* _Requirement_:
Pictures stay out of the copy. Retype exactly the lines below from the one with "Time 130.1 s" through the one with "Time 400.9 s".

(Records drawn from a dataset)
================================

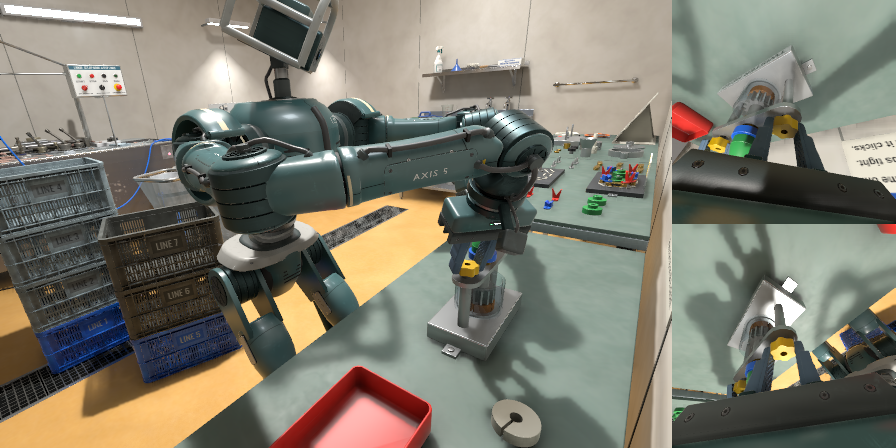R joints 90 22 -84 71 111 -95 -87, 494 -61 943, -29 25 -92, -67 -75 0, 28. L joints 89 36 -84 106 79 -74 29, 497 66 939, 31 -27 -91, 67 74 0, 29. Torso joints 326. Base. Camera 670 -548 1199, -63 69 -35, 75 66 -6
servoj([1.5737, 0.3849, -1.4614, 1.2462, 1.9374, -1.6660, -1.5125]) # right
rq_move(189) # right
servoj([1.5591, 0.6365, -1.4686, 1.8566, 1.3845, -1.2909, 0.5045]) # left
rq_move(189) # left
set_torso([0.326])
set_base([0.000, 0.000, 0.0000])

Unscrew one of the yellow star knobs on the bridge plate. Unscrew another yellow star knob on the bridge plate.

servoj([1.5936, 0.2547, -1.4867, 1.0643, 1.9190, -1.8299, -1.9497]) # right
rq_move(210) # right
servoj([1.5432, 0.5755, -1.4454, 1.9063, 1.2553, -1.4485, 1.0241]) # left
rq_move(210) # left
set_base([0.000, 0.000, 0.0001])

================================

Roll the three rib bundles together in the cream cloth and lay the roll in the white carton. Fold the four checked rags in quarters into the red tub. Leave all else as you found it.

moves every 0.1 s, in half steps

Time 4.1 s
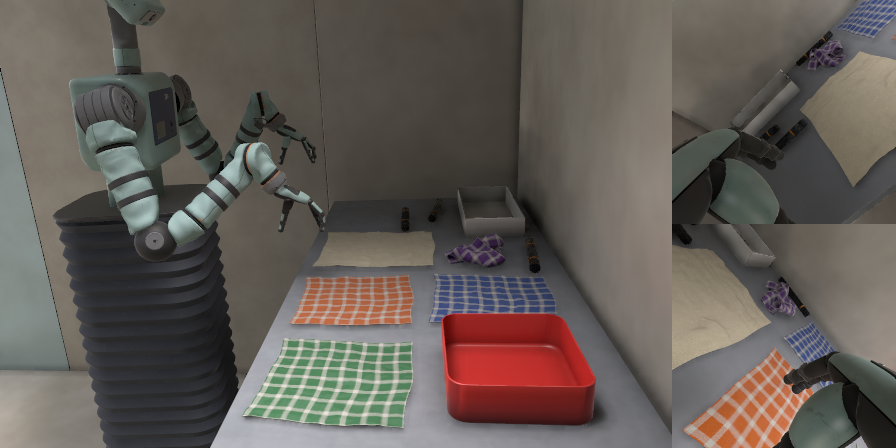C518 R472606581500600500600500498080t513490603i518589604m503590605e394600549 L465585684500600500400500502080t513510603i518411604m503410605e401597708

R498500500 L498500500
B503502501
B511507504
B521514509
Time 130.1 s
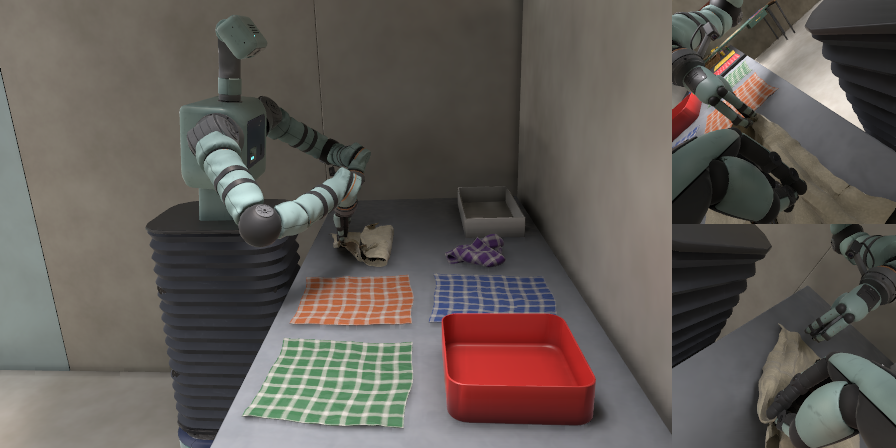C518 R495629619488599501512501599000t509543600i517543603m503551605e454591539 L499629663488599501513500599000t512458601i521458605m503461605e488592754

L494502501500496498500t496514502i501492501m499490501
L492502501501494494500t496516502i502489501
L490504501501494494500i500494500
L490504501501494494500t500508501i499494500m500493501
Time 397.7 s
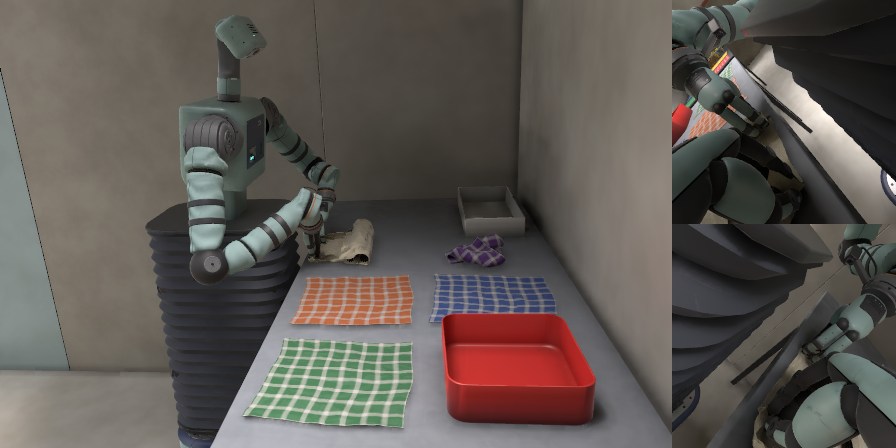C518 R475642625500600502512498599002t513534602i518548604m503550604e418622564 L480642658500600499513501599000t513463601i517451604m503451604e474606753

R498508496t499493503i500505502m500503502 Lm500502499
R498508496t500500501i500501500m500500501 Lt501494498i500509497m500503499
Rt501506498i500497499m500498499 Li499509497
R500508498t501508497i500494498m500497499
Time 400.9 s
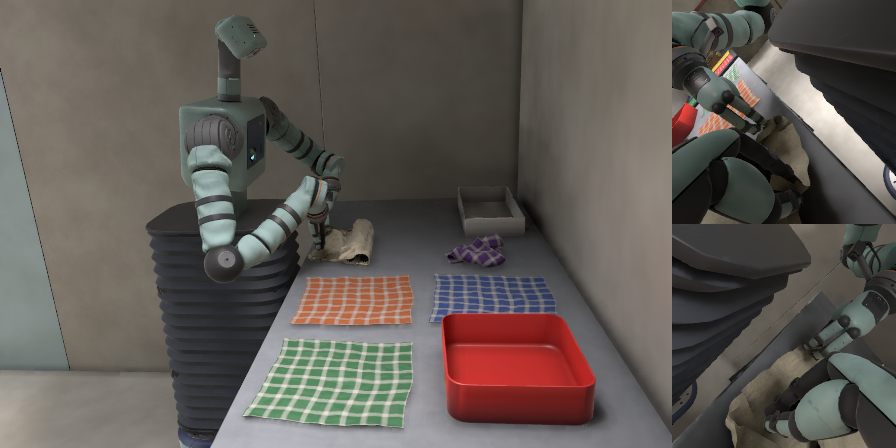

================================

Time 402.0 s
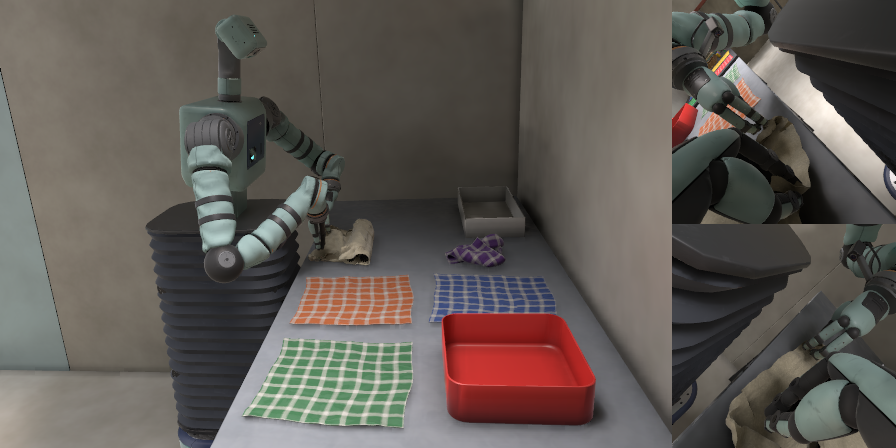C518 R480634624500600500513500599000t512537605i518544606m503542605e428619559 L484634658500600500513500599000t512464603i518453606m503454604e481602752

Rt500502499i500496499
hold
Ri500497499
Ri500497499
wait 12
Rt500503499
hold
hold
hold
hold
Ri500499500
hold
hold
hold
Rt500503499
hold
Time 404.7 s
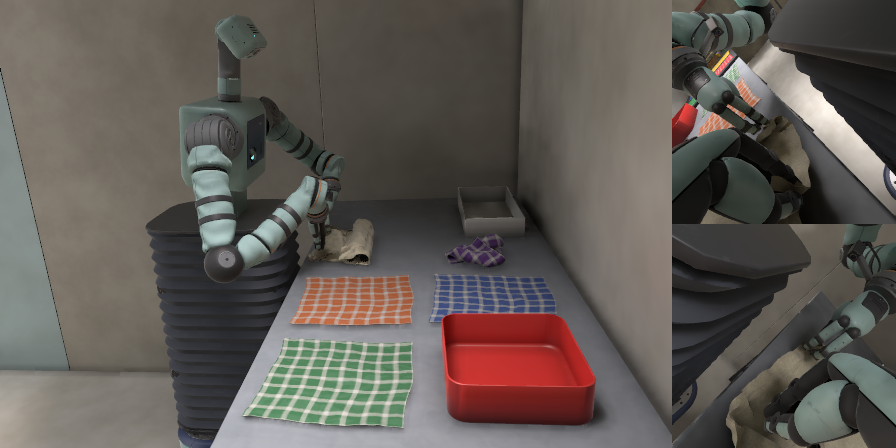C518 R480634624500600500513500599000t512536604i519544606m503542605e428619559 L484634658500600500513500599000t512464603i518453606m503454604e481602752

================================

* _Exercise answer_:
Time 130.1 s
C518 R495629619488599501512501599000t509543600i517543603m503551605e454591539 L499629663488599501513500599000t512458601i521458605m503461605e488592754

L494502501500496498500t496514502i501492501m499490501
L492502501501494494500t496516502i502489501
L490504501501494494500i500494500
L490504501501494494500t500508501i499494500m500493501
Time 397.7 s
C518 R475642625500600502512498599002t513534602i518548604m503550604e418622564 L480642658500600499513501599000t513463601i517451604m503451604e474606753

R498508496t499493503i500505502m500503502 Lm500502499
R498508496t500500501i500501500m500500501 Lt501494498i500509497m500503499
Rt501506498i500497499m500498499 Li499509497
R500508498t501508497i500494498m500497499
Time 400.9 s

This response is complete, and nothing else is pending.